The great thing about going to Lexington is that my two favorite places are just around the corner and across the street from each other. When one is famished from browsing at Black Swan Books you will find that Ramsey’s Diner is only a quick walk away.
Ramsey’s Diner opened around the same time I started at the University of Kentucky, although I didn’t eat there until a fellow editor at the student daily The Kentucky Kernel took me there for lunch during my senior year. I’ve been devoted to Ramsey’s ever since. They’ve blossomed into a local Lexington chain while maintaining their quality. I’ve eaten at most of their locations across town, but for my now rare trips to Lexington I prefer the original.

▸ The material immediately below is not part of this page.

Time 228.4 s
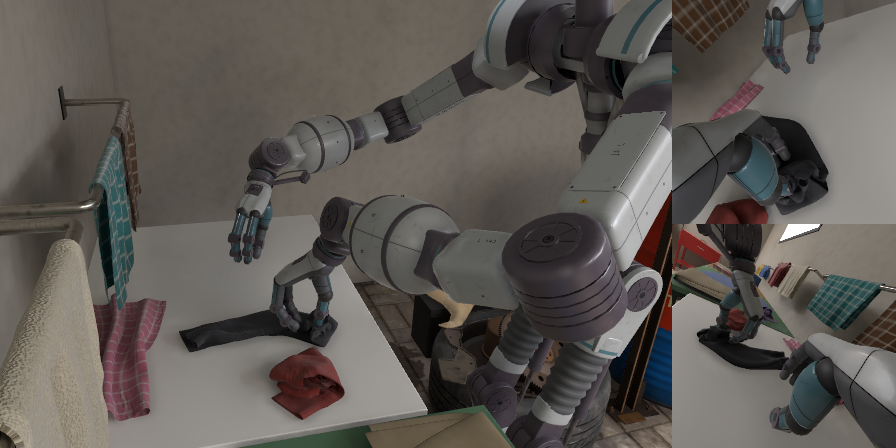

Ramsey’s menu is anchored by a meat and three menu, and I’m a particular fan of their chicken fried steak. But the vegetables are the real stars here. Ramsey’s does an excellent job of sourcing locally grown fresh vegetables. When I was there it was their annual “Corn Daze” when corn is in season and featured in all its culinary forms.
Living in an agricultural region of the South, it’s frustrating that more restaurants won’t do this. The food is far fresher, the taste better, the local economy stronger. It shows respect for the customers they serve and the community they profit from. Ramsey’s has it right.
These days I get to Ramsey’s so seldomly, maybe twice a year, I can’t resist ordering my favorite thing on the menu: the Hot Brown. The Hot Brown is a Kentucky tradition, and hard to find outside the Commonwealth. It also happens to be the world’s most perfect food, a combination of bread, ham, turkey, mornay sauce, cheese and bacon.
Since corn and tomatoes were in season, I added on fried corn and fried green tomatoes. I didn’t regret the choices in the least. In fact, one can have an incredibly fine meal at Ramsey’s with their vegetable plate.
And did I mention that Ramsey’s has its own attached pie shop? Well, it does, and Missy’s Pies knows what they’re doing. Again, my order is preordained. I can’t not get the key lime pie. The new waitress brought it without the whipped cream, but I sent it back for the necessary garnish.
It’s hard for me to give Ramsey’s an entirely objective review as there is quite a bit of my old Kentucky home nostalgia tied up with it. But I don’t know anything on the menu that I would change. I never leave disappointed, and I imagine if you go you won’t, either.